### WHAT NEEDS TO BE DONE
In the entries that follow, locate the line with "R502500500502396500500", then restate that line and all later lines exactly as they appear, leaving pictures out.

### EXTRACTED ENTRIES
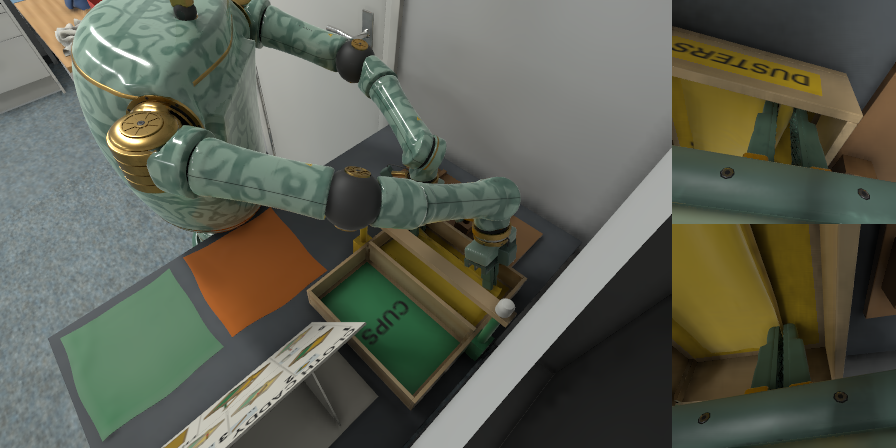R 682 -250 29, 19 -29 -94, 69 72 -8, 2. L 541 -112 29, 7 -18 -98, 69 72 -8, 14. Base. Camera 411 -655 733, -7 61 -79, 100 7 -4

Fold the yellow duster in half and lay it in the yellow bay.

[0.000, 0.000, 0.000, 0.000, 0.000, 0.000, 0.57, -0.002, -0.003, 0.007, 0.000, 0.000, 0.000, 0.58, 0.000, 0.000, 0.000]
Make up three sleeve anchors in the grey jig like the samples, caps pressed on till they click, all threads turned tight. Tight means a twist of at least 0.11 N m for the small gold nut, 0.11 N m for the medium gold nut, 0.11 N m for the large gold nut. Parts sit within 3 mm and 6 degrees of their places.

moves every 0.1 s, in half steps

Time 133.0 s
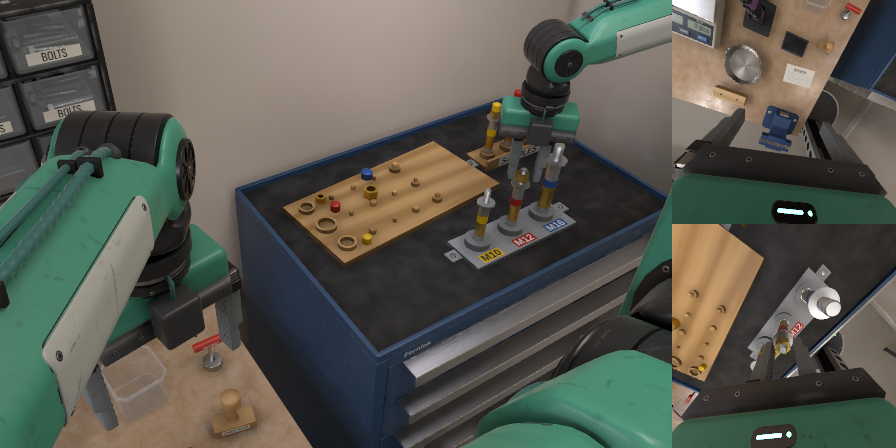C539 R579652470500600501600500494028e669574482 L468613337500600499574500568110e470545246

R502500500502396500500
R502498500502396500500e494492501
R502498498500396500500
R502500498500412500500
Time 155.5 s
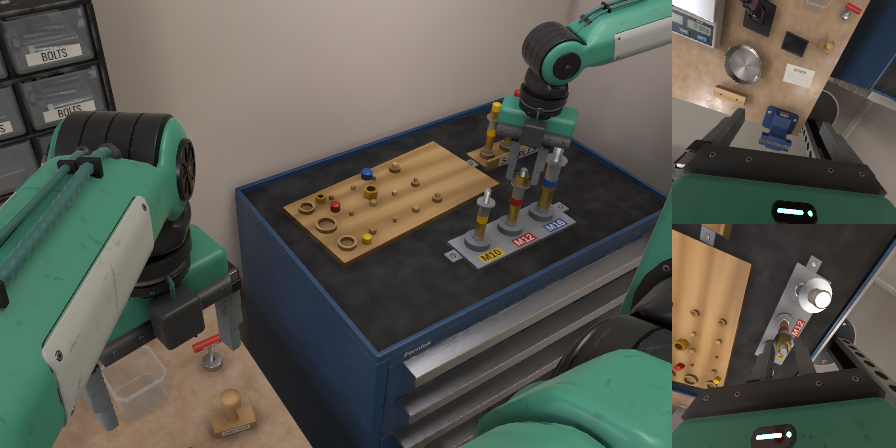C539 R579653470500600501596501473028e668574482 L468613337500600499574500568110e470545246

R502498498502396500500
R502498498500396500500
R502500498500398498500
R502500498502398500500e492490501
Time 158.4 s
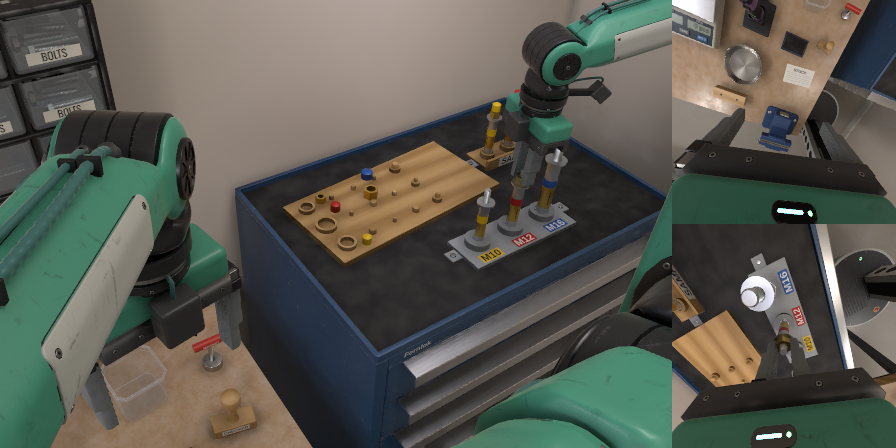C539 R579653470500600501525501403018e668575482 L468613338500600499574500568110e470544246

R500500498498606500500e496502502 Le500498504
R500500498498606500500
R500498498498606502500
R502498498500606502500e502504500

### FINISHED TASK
R502500500502396500500
R502498500502396500500e494492501
R502498498500396500500
R502500498500412500500
Time 155.5 s
C539 R579653470500600501596501473028e668574482 L468613337500600499574500568110e470545246

R502498498502396500500
R502498498500396500500
R502500498500398498500
R502500498502398500500e492490501
Time 158.4 s
C539 R579653470500600501525501403018e668575482 L468613338500600499574500568110e470544246

R500500498498606500500e496502502 Le500498504
R500500498498606500500
R500498498498606502500
R502498498500606502500e502504500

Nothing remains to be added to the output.